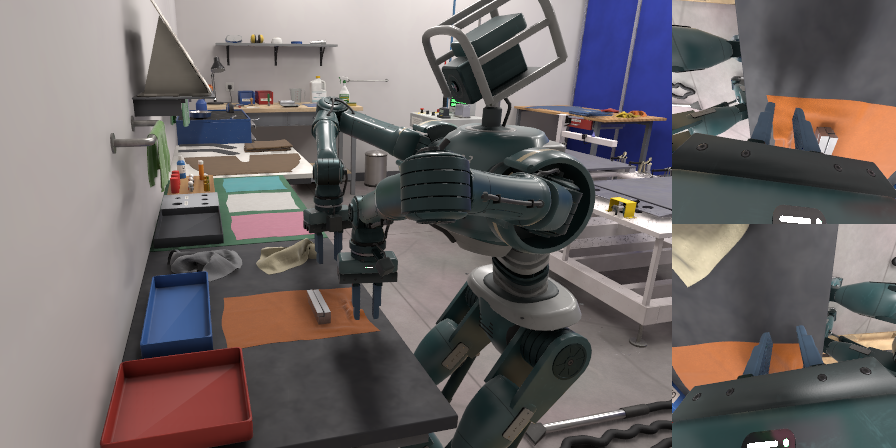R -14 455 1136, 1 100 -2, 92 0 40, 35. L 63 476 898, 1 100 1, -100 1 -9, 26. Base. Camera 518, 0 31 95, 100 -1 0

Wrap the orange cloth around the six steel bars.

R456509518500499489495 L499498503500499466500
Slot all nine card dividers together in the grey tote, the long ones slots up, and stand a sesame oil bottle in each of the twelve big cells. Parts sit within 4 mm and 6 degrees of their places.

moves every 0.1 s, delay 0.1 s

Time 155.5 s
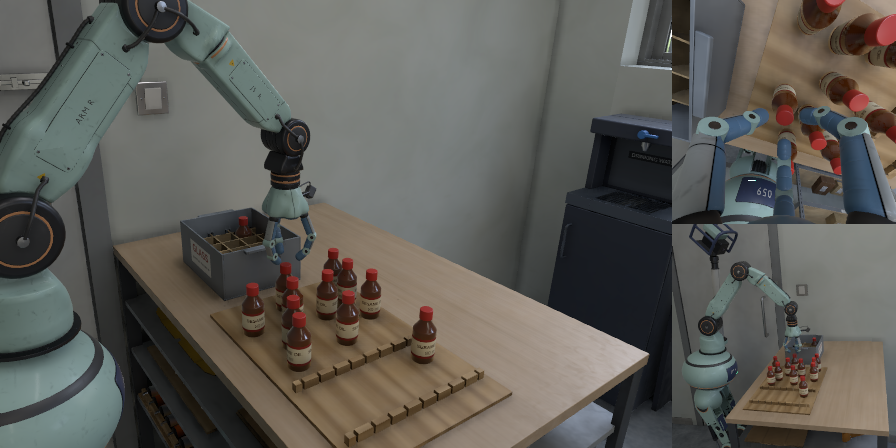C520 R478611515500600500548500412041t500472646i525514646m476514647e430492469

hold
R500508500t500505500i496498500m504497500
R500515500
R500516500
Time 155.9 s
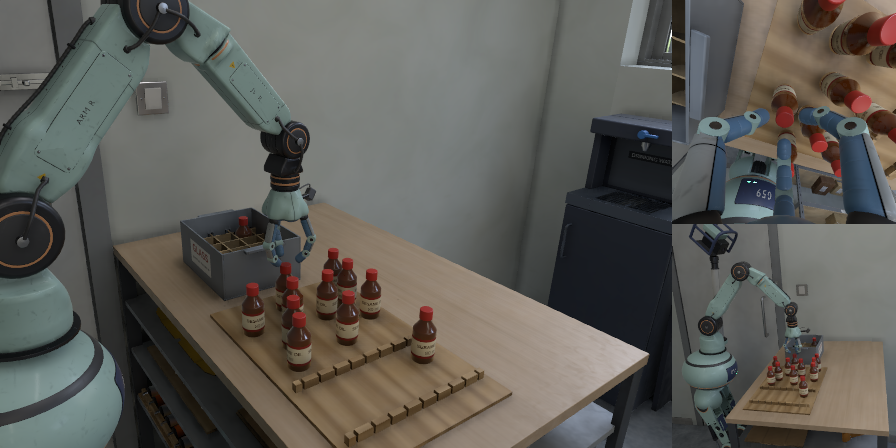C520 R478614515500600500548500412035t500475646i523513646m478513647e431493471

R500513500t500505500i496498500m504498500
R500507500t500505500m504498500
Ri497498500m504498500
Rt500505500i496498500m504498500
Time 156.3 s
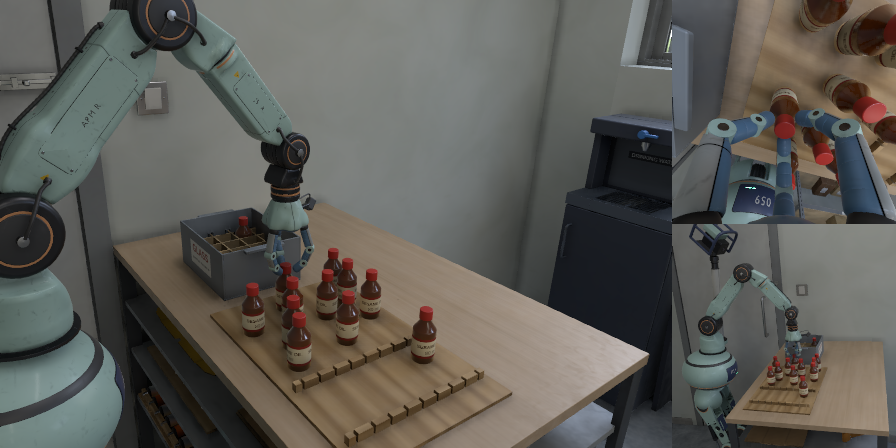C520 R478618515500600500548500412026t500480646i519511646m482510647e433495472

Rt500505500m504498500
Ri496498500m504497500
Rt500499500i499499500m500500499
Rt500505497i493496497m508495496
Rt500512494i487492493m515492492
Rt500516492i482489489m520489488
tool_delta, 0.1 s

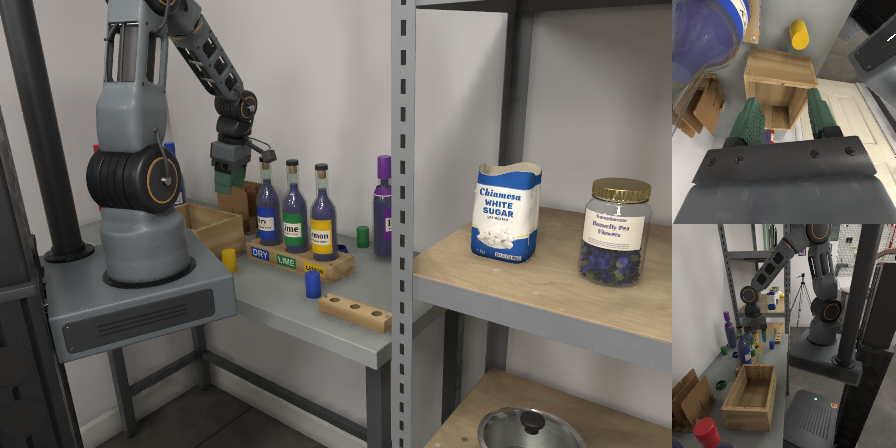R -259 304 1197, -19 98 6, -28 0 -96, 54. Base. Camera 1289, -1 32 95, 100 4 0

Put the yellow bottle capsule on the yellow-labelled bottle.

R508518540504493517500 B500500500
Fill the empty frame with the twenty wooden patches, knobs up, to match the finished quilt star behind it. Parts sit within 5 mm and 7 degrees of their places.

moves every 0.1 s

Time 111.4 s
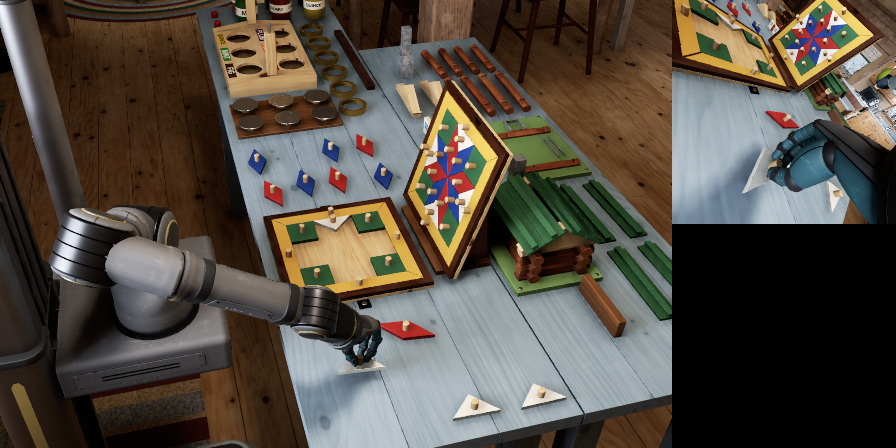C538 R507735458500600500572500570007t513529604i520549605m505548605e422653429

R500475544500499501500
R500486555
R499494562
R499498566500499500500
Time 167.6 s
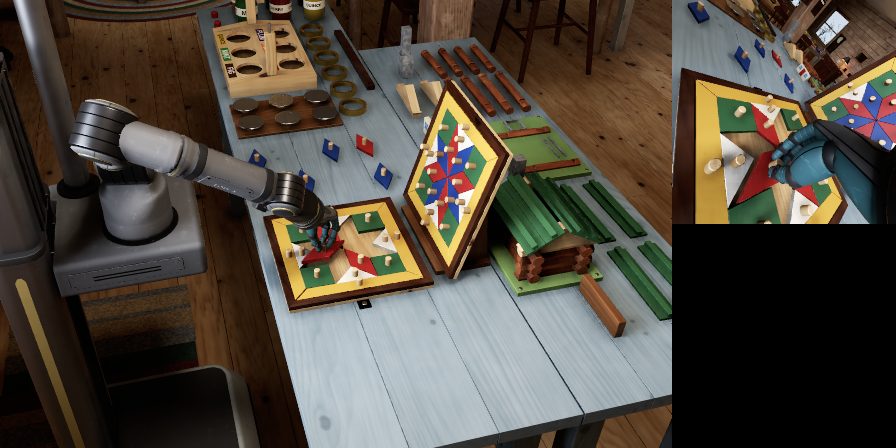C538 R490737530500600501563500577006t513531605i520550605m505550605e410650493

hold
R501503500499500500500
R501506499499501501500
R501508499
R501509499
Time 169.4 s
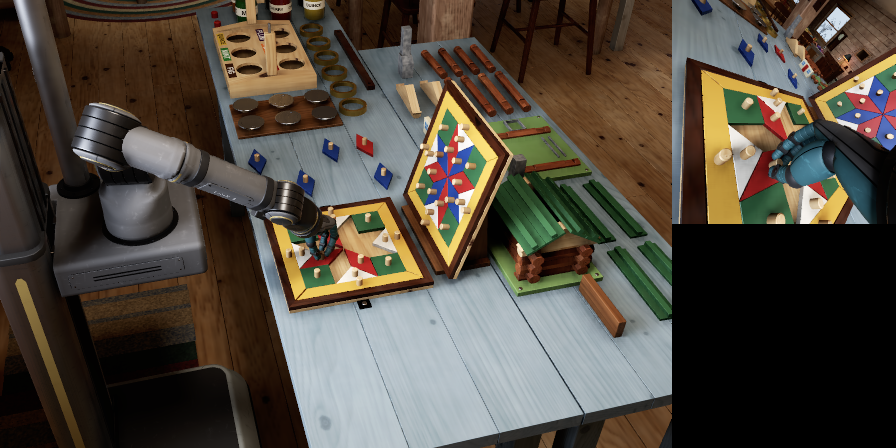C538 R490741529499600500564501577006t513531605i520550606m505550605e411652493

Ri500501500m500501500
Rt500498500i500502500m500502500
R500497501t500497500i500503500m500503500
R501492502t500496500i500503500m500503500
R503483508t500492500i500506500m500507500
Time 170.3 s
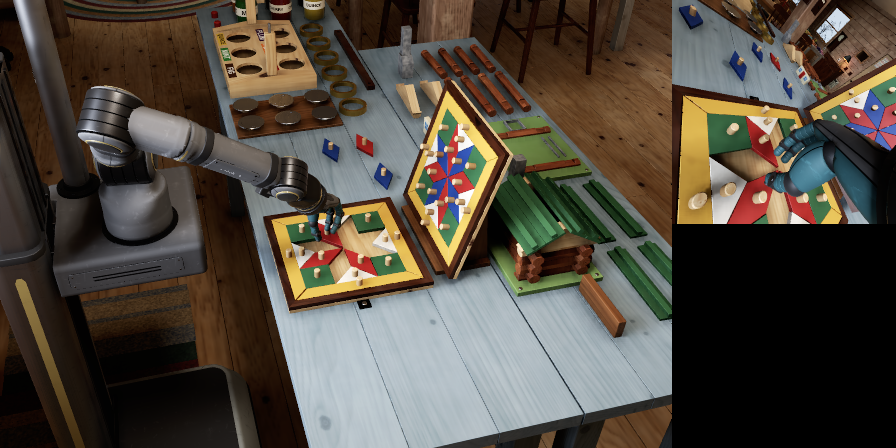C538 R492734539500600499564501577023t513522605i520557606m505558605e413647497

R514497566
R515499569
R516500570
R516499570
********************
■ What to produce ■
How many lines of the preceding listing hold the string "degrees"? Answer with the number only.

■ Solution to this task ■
2